Até os 11, quando fui a Fortaleza conhecer a família de meu pai, meu projeto era estudar medicina. Mas o sonho foi enterrado com o cadáver que eu vi na Faculdade de Medicina, desfigurado, boiando em formol. Passei muito mal. Eu não tinha os nervos, a devida serenidade para enfrentar tais situações. Ao longo da vida, minha resposta foi valorizar a saúde e ocupar-me com a prevenção. Leio apaixonadamente sobre o assunto e faço o possível para mantê-la. Acho que, de um modo geral, as pessoas menosprezam o corpo, desrespeitando-lhe as exigências.

Por outro lado essa idolatria no mundo atual, a obsessiva malhação nas academias, não me convence. Não passa de modismo meio mórbido. Uma falta de equilíbrio bastante insana, que aponta para um vazio interior deplorável. As pessoas descartaram o fanatismo religioso e adotaram o fanatismo atlético.

Saúde para mim brota do reconhecimento e preenchimento das profundas necessidades de cada um. Acho que tem a ver com o que Jungfala sobre o processo de individuação, a possibilidade de desabrochar-se em plenitude.
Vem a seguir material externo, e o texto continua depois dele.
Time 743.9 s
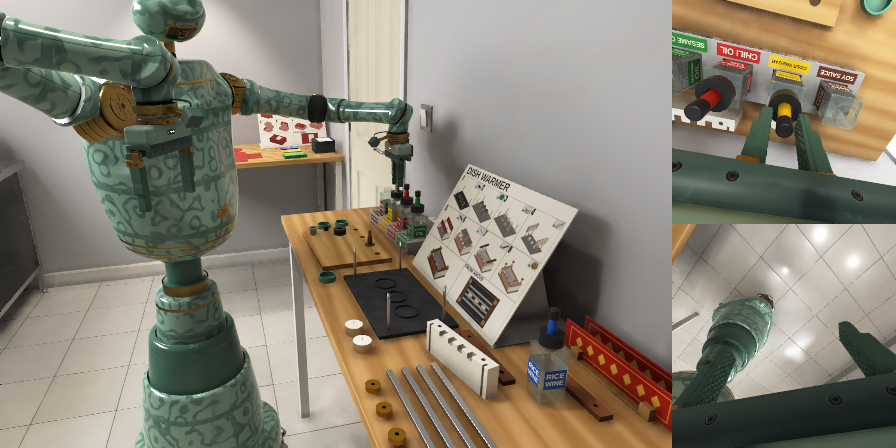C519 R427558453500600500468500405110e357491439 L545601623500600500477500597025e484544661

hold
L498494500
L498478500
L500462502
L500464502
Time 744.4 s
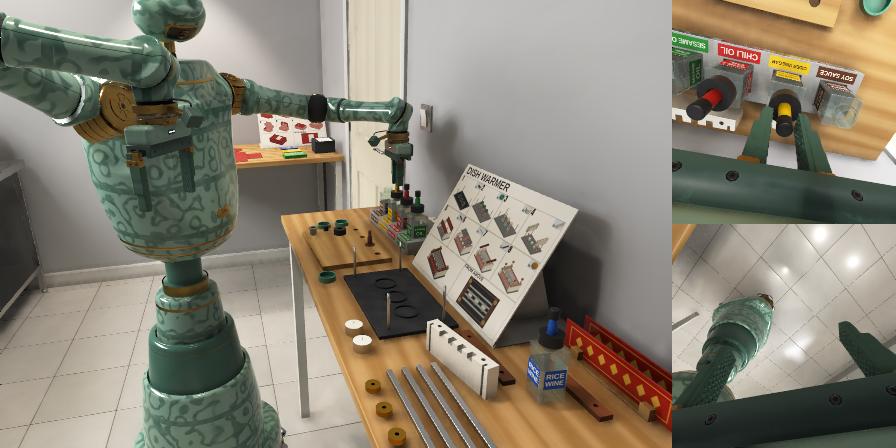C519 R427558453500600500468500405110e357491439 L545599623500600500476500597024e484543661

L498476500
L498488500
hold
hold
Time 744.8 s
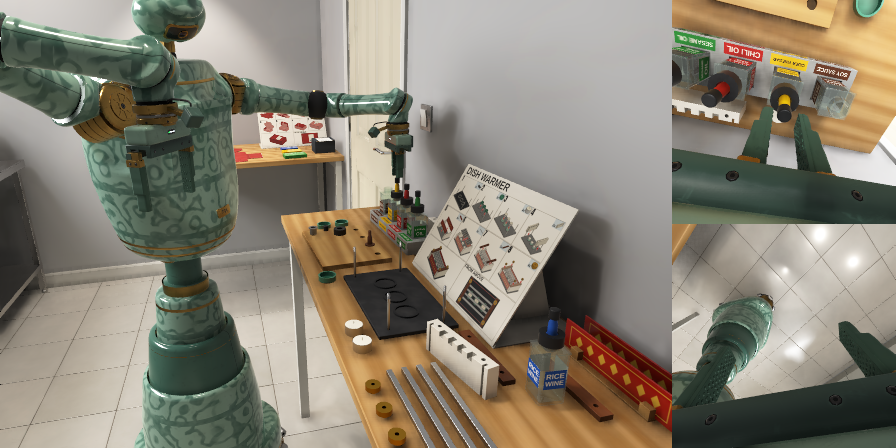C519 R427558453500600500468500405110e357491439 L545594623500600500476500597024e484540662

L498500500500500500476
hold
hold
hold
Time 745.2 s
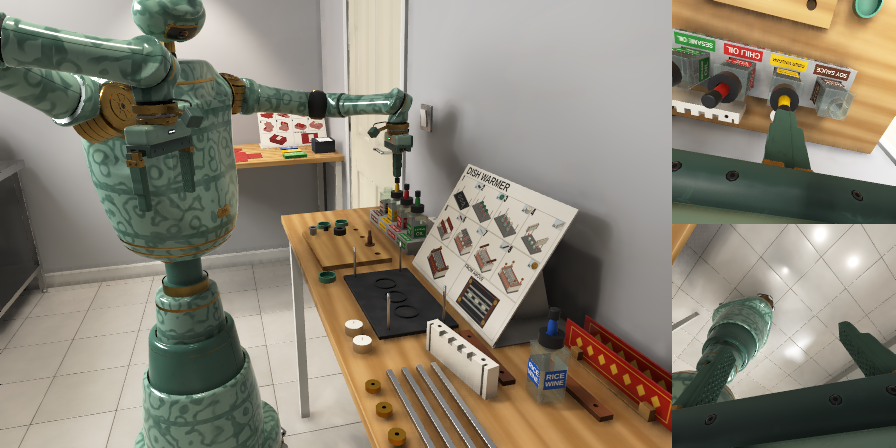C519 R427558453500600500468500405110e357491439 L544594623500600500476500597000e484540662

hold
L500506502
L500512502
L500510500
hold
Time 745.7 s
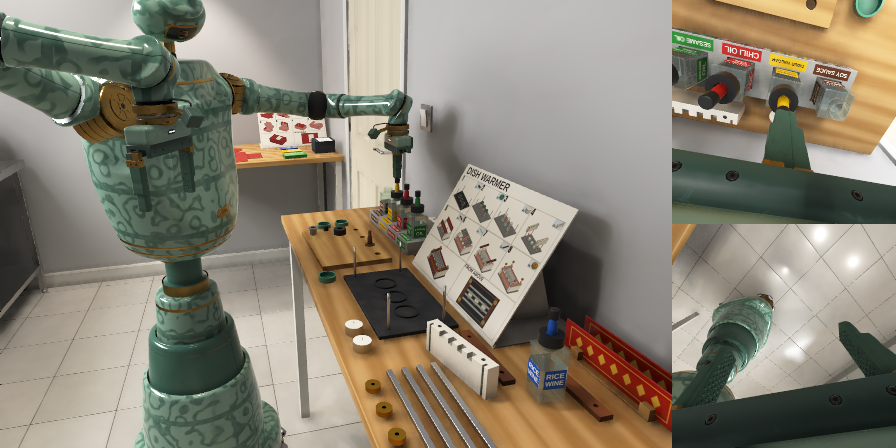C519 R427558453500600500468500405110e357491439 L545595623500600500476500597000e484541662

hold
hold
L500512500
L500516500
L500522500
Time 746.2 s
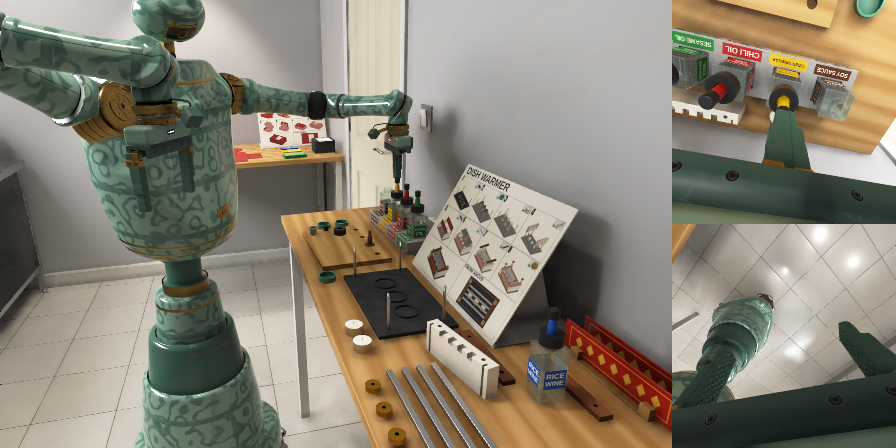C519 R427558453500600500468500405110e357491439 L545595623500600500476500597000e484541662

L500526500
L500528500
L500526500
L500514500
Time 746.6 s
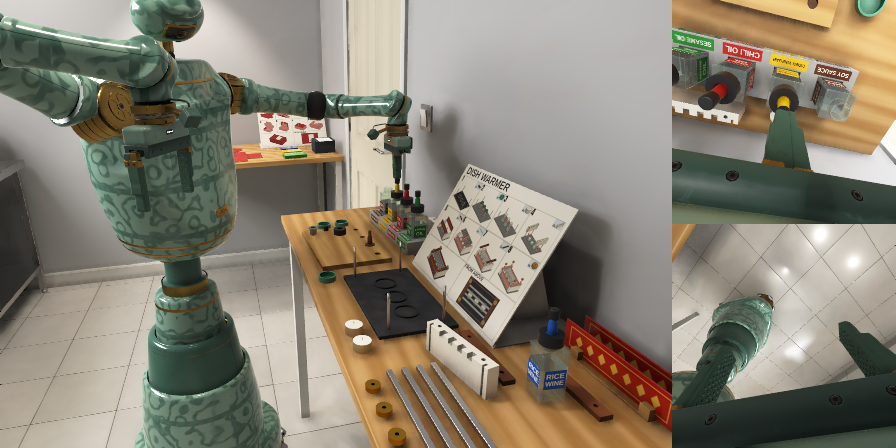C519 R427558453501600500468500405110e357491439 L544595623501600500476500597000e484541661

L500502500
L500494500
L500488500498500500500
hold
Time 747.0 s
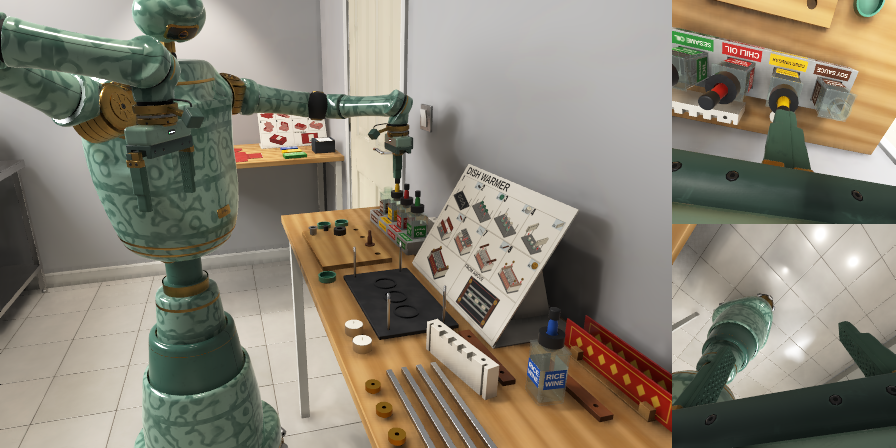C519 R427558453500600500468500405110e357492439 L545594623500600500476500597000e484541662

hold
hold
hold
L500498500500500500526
Essa história de amordaçar os sentimentos é uma submissão covarde ao culto das aparências. Puro medo de manifestar fraqueza. E quem não tem as suas? Mas se fraqueza disfarçada é altamente corrosiva, quando assumida perde o travo, fica mais convivível, mais combatível.

Que história é essa dos homens posarem de deuses? Não quererem confessar que levaram porrada? Adoro o poema de Pessoa em que ele desmascara tal vaidade covarde. Nos dias de hoje o mito do sucesso é tão ditatorial que as pessoas não ousam admitir suas falhas e incapacidades. Tudo porque o próximo é antes de tudo visto como um competidor em potencial. Ninguém quer ficar por baixo. Tem que levar a melhor nem que seja de fachada. As pessoas vivendo a vida como se estivessem o tempo todo no palco.
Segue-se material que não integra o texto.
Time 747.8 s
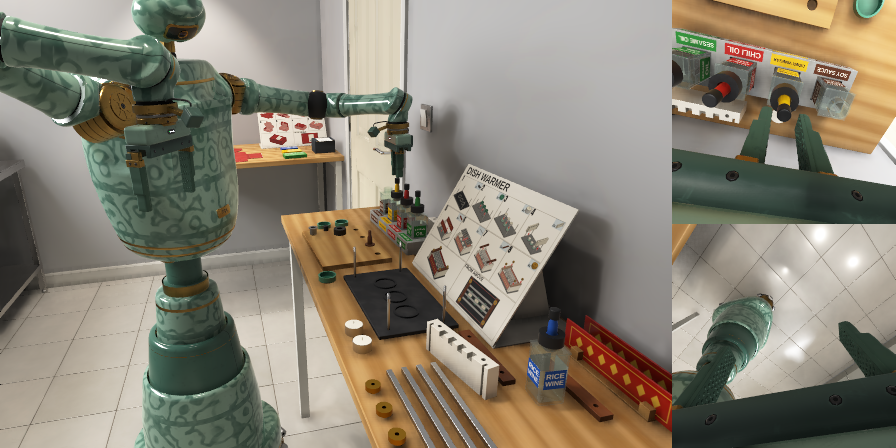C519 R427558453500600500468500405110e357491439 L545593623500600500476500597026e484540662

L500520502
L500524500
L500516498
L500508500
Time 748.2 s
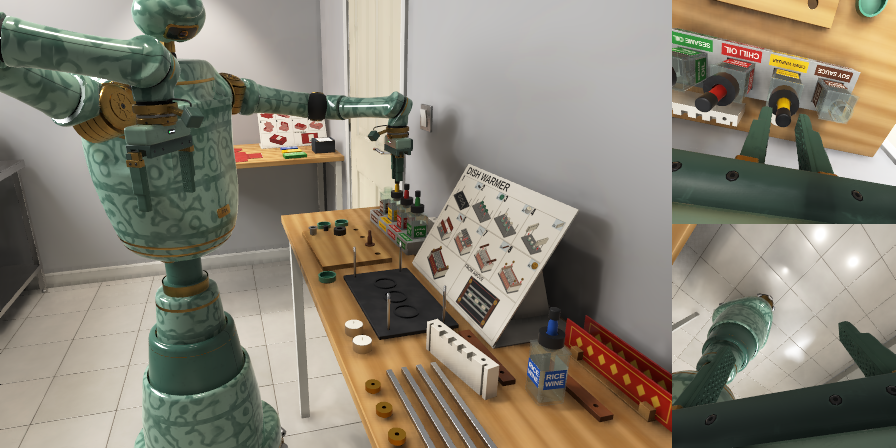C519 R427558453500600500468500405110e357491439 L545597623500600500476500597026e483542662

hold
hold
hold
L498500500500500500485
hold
Vejo a poesia como um eficaz “conhece-te a ti mesmo”, isso na modalidade lírica, um “conheçamo-nos a nós mesmos” na modalidade épica. Suponho que nunca recorri a psicanálise por causa desse hábito de descer sozinha ao meu porão. E até comprazer-me nesses mergulhos no escuro. Além de suspeitar de tudo por onde passa o dinheiro, de tudo que cheira a negócio e dá espaço para charlatanismo, sempre detestei tutelas.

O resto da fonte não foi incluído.